楽しそうにオレの歓ぶ顔を眺めているアキの表情が、段々とオスの顔になっていく。
「あのさ……」
「ん?」
プチプチとオレのシャツのボタンを外し始めたアキに、今日だけの特別を話すべく口を開く。
「今日だけは、好きなようにしてもいいぜ」
「へ?」
発言の意味が分からないのか、あんぐりと口を開けた顔が首を傾げる。
「誕生日プレゼントじゃねぇけどさ、今日だけは特別に、その……電気つけたままやったり、写真撮ったり、あの変な玩具も使わせてやるよ……」
何も言わず、ただただオレを見つめ続けているアキの、色素が薄くて吸い込まれそうなほど綺麗な瞳に映る自分の姿が目に入る。
どうしようか何日も悩んでやっと決意して発した言葉なのに、今更ながら物凄く恥ずかしくなってきてた。

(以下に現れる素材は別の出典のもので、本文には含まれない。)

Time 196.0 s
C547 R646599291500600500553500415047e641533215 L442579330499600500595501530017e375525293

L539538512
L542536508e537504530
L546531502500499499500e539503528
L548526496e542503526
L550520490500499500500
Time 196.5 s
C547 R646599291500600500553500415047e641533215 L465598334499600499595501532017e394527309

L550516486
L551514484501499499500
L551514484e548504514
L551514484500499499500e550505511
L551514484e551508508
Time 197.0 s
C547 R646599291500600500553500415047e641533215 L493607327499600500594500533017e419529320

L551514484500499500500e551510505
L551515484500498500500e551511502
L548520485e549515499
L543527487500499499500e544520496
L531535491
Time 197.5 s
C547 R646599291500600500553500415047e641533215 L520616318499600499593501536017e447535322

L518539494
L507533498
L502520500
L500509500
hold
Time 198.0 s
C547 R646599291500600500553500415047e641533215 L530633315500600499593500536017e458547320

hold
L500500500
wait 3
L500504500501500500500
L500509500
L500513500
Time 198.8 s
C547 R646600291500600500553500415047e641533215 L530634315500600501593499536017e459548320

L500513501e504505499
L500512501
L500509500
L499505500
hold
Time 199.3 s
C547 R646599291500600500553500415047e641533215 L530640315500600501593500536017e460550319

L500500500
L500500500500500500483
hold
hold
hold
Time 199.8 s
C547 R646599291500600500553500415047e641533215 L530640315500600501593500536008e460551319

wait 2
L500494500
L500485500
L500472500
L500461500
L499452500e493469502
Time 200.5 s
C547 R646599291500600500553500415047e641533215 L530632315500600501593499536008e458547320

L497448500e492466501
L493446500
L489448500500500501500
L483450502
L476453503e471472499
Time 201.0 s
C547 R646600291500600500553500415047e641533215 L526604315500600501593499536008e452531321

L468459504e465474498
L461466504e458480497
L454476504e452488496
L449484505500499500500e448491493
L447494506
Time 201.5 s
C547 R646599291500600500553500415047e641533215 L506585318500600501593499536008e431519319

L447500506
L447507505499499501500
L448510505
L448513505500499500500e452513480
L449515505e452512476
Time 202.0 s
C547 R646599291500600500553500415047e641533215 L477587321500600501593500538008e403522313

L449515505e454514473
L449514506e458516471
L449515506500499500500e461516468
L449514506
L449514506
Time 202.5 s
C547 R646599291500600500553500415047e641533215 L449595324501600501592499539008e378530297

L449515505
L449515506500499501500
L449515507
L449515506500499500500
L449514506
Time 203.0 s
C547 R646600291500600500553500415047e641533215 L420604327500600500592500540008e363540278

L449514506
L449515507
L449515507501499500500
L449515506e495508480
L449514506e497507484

絶対に喜んでくれると思っていたのに想像と全く違うアキの反応もあって、後悔し始めてしまう。
「無理しなくてもいいよ」
「へ?」
ぐいっと引き寄せられ、大きな胸にすっぽり埋まる。
「ハルがちょっとでも嫌だって思う事はしたくないから。俺さ、ハルの笑顔大好きだから、それを曇らせる事はしたくないんだ」
なんなんだよ、アキの奴は。
いつもは馬鹿ばっかりやってオレに怒られてばかりなのに、どうしてこういう重要なところでは、こんなにも優しくて頼もしくて格好いいんだよ?
鼻の奥がツーンとしてくる。
「泣かないでよ」
「泣いてねぇよ」
強がるオレを抱き締め、慣れた手つきであやしてくれるアキ。
アキとオレが同じ時代に生まれ、出会い、愛し合えた運命に、本当に感謝したい。
「なぁ、続きしてもいい?」
「あぁ」
心も体も満たされる幸せな夜が更けていく。